Além das história que relacionam humanos indígenas e humanos não-indígenas, destaca-se também os eventos que relacionam humanos e não-humanos, como apresenta Ailton Krenak, em “Ideias para afiar o fim do Mundo”. Na obra, o autor conta como seu povo foi afetado pelo crime feito pela mineradora Samarco contra o Rio Doce, chamado por Watu por esse povo. No livro, o autor conta como o Watu faz parte da história de seu povo, ele é um parente não-humano e guardião de suas histórias.
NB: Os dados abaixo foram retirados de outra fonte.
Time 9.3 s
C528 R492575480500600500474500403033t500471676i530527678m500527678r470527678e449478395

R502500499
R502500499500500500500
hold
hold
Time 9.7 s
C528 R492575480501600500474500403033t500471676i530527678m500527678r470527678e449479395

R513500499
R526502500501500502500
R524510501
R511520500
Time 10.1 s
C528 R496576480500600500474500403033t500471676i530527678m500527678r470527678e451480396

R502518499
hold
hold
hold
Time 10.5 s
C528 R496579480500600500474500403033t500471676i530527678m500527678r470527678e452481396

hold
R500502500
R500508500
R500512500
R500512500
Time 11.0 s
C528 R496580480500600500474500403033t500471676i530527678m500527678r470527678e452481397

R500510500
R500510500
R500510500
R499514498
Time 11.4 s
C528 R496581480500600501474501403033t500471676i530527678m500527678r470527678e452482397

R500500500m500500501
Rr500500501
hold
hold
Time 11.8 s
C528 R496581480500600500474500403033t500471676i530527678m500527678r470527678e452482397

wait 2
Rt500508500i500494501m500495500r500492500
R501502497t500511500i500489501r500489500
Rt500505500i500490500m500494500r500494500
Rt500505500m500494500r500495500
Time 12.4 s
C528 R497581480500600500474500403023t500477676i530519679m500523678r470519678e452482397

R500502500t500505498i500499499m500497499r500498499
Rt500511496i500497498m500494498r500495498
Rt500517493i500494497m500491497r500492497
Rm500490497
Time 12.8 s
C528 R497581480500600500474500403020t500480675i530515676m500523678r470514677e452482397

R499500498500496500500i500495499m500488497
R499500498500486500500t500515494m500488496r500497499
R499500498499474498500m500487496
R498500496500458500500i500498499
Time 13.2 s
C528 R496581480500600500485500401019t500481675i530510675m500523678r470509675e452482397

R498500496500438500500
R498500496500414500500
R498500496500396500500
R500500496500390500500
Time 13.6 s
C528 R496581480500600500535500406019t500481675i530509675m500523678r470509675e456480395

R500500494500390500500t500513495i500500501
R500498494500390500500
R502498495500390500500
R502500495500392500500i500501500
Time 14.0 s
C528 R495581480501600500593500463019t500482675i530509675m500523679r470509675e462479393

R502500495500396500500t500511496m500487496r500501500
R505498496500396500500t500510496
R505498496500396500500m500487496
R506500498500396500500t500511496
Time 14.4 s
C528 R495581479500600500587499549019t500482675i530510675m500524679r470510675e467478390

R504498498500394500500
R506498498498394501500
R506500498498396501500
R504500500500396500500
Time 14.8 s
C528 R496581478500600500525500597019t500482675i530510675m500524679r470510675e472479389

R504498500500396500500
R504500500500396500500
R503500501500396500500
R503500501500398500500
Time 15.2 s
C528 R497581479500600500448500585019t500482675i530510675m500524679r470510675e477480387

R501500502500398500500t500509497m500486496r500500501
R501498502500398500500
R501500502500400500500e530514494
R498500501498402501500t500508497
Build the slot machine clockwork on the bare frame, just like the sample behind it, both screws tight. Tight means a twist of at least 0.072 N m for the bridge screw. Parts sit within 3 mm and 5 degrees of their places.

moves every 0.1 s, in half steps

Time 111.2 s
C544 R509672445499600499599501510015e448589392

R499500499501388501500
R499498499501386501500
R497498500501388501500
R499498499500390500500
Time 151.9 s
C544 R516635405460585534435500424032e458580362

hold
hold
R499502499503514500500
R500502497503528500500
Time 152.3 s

É o Watu que banha Takukrak, a serra localizada na região, que dialoga diretamente com o povo Krenak. No livro, ainda aprendemos que os povos indígenas estão em constante luta contra o fim do mundo, propagada intensamente pelos não-indígenas. Salienta-se também uma dicotomia entre o “nós” (indígenas) e “eles” (não-indígenas), mas que não se refere apenas à esta estrutura, sendo utilizada também para se referir à “nós” (povo x) e “ele” (povo y), como apresenta Carlos Fausto, em “Inimigos Fiéis”. No livro, o autor demonstra que a construção das histórias indígenas se relaciona diretamente como um povo vê o outro, seja por intermédio de alianças, ou por conflitos seculares, como o caso dos Parakanãs e dos Arara-Pariris. Isso pode interferir inclusive na forma como os não-indígenas, pesquisadores ou não, vão registrar suas presenças, muitas vezes nada tendo a ver com suas autodenominações.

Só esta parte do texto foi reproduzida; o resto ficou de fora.